Will Mallory

No. 86 – Indianapolis Colts
- Position: Tight end
- Roster status: Injured reserve

Personal information
- Born: June 22, 1999 (age 27) Jacksonville, Florida, U.S.
- Listed height: 6 ft 4 in (1.93 m)
- Listed weight: 239 lb (108 kg)

Career information
- High school: Providence School (Jacksonville)
- College: Miami (2018–2022)
- NFL draft: 2023: 5th round, 162nd overall pick

Career history
- Indianapolis Colts (2023–present);

Awards and highlights
- Second-team All-ACC (2022);

Career NFL statistics as of 2025
- Receptions: 23
- Receiving yards: 252
- Stats at Pro Football Reference

= Will Mallory =

American football player (born 1999)

William Mallory (born June 22, 1999) is an American professional football tight end for the Indianapolis Colts of the National Football League (NFL). He played college football for the Miami Hurricanes.

==Early life==
Mallory grew up in Jacksonville, Florida and attended the Providence School. He caught 46 passes for 900 yards and 12 touchdowns as a junior. Mallory missed multiple games due to injury as a senior and finished the season with 21 catches for 364 yards and three touchdowns. Mallory was rated a four-star recruit and committed to play college football at Miami over offers from Georgia, Michigan, Clemson, Alabama, Auburn, Florida, Louisville, Notre Dame, Ohio State, and USC.

==College career==
Mallory played in ten games for the Miami Hurricanes as a freshman and caught five passes for 37 yards. He played in all 13 of the team's games with eight starts during his sophomore season and finished the year with 16 receptions for 293 yards with two touchdowns. Mallory caught 22 passes for 329 yards with four touchdowns as a junior. He finished the 2021 season with 30 receptions for 347 yards and four touchdowns. Mallory considered declaring for the 2021 NFL draft, but opted to use the extra year of eligibility granted to college athletes in 2020 due to the COVID-19 pandemic and returned to Miami for a fifth season.

==Professional career==

Mallory was selected by the Indianapolis Colts in the fifth round, 162nd overall, in the 2023 NFL draft. He appeared in 12 games and started two as a rookie. He finished with 18 receptions for 207 yards.

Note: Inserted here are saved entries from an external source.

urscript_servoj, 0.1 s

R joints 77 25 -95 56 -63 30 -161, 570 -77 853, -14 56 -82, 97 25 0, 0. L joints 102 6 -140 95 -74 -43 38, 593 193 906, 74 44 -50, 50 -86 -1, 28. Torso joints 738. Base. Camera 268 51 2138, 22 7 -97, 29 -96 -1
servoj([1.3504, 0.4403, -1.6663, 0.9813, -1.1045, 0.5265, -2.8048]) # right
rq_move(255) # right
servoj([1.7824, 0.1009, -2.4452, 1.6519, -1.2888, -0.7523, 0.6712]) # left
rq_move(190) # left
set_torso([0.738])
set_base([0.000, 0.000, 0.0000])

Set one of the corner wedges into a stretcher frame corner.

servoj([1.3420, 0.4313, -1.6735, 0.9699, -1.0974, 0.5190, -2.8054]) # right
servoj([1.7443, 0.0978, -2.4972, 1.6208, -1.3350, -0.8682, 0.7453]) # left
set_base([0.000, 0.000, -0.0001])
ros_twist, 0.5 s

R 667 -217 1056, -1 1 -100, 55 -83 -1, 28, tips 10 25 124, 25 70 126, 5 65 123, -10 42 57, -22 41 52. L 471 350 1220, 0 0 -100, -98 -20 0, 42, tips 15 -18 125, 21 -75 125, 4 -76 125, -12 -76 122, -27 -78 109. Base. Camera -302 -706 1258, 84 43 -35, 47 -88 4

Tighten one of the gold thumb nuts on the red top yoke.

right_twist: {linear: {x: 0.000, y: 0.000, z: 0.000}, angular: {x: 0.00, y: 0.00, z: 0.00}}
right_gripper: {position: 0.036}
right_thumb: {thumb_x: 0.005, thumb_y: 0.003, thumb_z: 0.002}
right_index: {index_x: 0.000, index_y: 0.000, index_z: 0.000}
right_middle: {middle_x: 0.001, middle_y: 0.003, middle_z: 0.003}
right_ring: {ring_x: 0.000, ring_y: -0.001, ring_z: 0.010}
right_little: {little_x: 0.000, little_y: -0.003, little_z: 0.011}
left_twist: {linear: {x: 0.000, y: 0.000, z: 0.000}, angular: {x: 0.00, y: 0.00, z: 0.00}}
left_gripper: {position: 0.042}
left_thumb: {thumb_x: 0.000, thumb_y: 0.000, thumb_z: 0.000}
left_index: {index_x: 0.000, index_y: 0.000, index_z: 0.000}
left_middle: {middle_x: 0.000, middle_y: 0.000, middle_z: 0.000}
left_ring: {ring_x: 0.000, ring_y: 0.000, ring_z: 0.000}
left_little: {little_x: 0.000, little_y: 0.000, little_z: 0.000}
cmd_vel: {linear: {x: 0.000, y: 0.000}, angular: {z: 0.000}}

On August 30, 2026, Mallory was placed on injured reserve.

Pre-draft measurables
| Height | Weight | Arm length | Hand span | Wingspan | 40-yard dash | 10-yard split | 20-yard split | 20-yard shuttle | Three-cone drill | Vertical jump | Broad jump | Bench press |
| 6 ft 4+1⁄2 in (1.94 m) | 239 lb (108 kg) | 32+1⁄4 in (0.82 m) | 9+3⁄8 in (0.24 m) | 6 ft 6+1⁄4 in (1.99 m) | 4.54 s | 1.59 s | 2.61 s | 4.40 s | 7.18 s | 36.5 in (0.93 m) | 10 ft 1 in (3.07 m) | 20 reps |
All values from NFL Combine/Pro Day

==Personal life==
Mallory's father, Mike Mallory, is a longtime football coach who formerly was an assistant special teams coach for the Denver Broncos. His grandfather, Bill Mallory, served as the head football coach at Miami of Ohio, Colorado, Northern Illinois, and Indiana. Mallory's two uncles, Curt Mallory and Doug Mallory, are also football coaches.